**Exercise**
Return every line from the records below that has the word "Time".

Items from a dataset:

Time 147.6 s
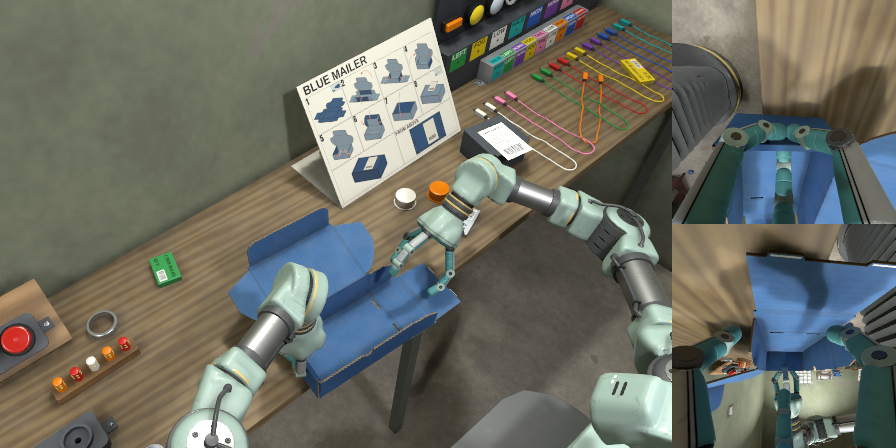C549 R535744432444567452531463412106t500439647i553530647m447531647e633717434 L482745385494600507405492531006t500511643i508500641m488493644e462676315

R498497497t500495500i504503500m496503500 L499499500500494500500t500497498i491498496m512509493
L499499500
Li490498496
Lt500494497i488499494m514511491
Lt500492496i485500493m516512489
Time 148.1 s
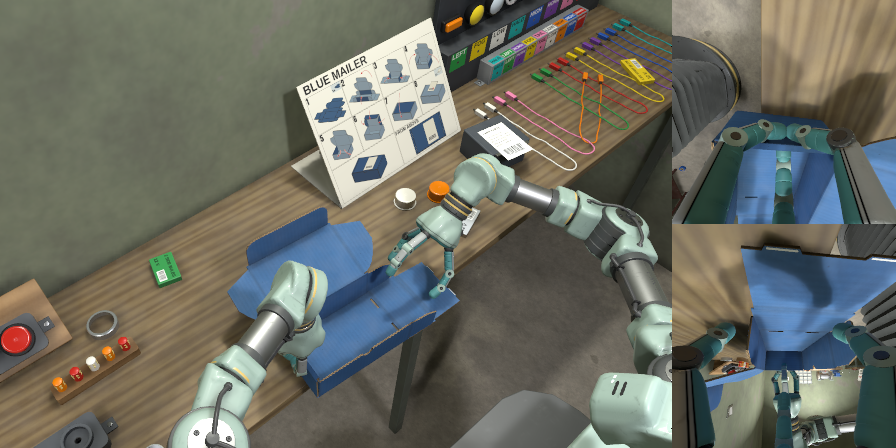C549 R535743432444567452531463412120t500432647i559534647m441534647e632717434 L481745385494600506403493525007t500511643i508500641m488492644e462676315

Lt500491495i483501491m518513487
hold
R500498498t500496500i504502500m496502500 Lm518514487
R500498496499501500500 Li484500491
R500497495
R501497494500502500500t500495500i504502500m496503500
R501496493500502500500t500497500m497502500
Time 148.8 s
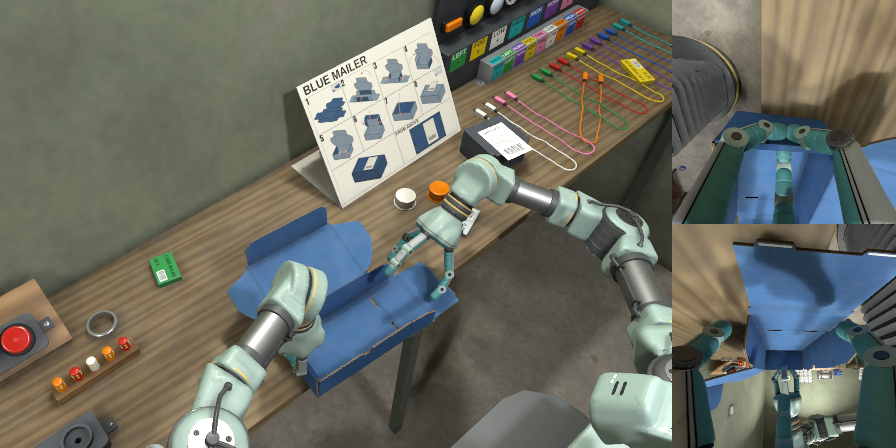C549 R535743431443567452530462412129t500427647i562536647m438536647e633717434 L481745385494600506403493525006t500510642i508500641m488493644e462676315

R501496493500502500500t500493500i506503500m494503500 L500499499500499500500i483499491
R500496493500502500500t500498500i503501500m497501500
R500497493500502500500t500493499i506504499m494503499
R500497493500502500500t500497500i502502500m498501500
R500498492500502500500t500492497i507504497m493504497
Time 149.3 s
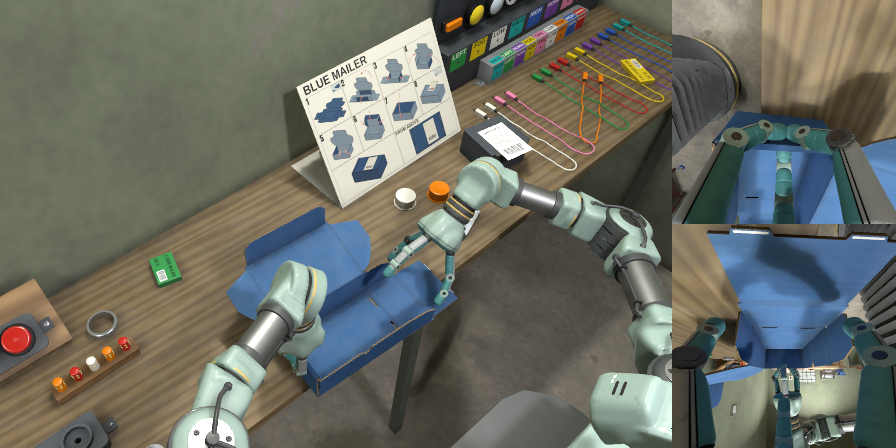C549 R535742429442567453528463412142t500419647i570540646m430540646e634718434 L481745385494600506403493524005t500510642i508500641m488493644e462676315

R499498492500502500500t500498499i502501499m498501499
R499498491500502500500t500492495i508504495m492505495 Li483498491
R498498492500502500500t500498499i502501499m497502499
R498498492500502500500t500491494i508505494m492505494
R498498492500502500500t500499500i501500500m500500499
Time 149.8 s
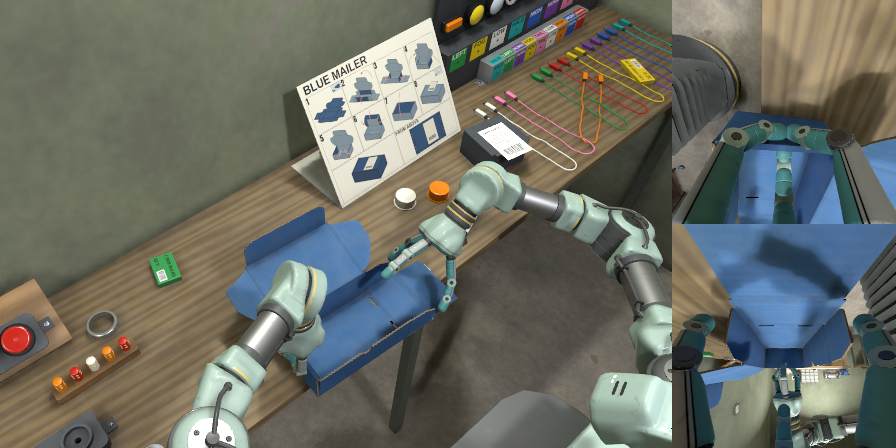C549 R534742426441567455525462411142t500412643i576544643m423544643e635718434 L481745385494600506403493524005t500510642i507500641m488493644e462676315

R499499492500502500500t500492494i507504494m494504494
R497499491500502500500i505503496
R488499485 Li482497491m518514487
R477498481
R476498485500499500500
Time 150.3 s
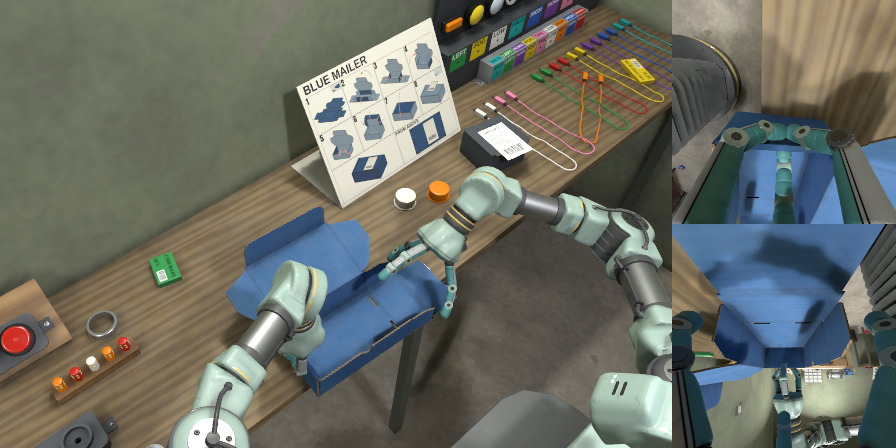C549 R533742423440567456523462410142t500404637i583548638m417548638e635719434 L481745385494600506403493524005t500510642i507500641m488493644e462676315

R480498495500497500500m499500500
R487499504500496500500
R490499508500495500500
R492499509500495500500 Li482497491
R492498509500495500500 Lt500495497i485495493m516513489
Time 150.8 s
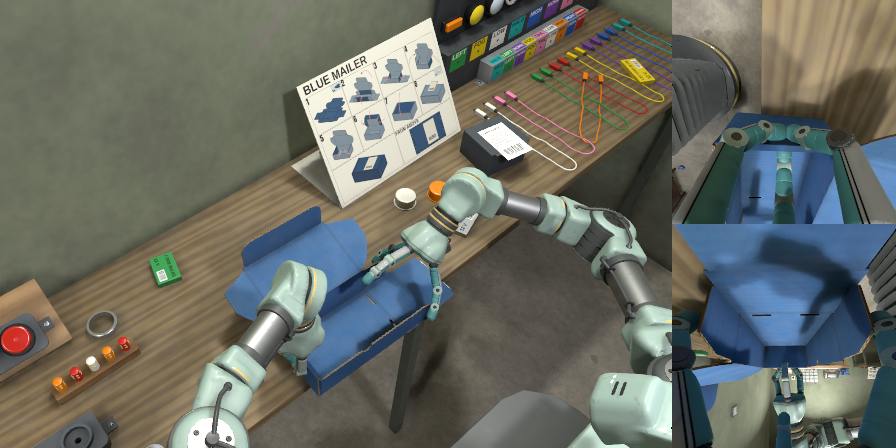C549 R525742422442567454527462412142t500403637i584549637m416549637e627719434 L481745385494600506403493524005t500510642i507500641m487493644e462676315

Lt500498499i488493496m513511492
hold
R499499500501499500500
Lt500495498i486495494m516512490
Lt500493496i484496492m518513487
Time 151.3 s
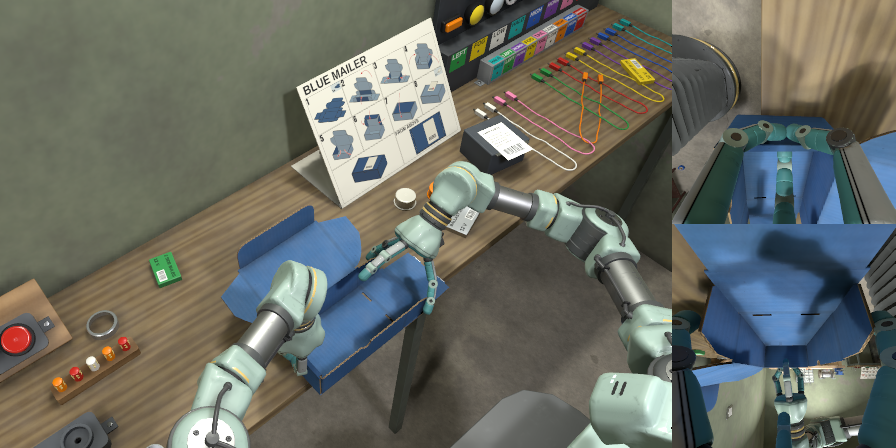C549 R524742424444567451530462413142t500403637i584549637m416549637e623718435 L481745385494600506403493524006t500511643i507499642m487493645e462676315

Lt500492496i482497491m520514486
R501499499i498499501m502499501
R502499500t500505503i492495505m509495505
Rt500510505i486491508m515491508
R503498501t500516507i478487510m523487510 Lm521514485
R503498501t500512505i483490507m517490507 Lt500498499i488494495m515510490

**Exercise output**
Time 147.6 s
Time 148.1 s
Time 148.8 s
Time 149.3 s
Time 149.8 s
Time 150.3 s
Time 150.8 s
Time 151.3 s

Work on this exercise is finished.